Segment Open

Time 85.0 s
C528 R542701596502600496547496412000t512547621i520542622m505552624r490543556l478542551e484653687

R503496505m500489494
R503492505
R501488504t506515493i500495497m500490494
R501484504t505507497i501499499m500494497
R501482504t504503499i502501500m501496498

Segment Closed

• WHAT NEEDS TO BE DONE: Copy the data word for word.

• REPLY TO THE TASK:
Time 85.0 s
C528 R542701596502600496547496412000t512547621i520542622m505552624r490543556l478542551e484653687

R503496505m500489494
R503492505
R501488504t506515493i500495497m500490494
R501484504t505507497i501499499m500494497
R501482504t504503499i502501500m501496498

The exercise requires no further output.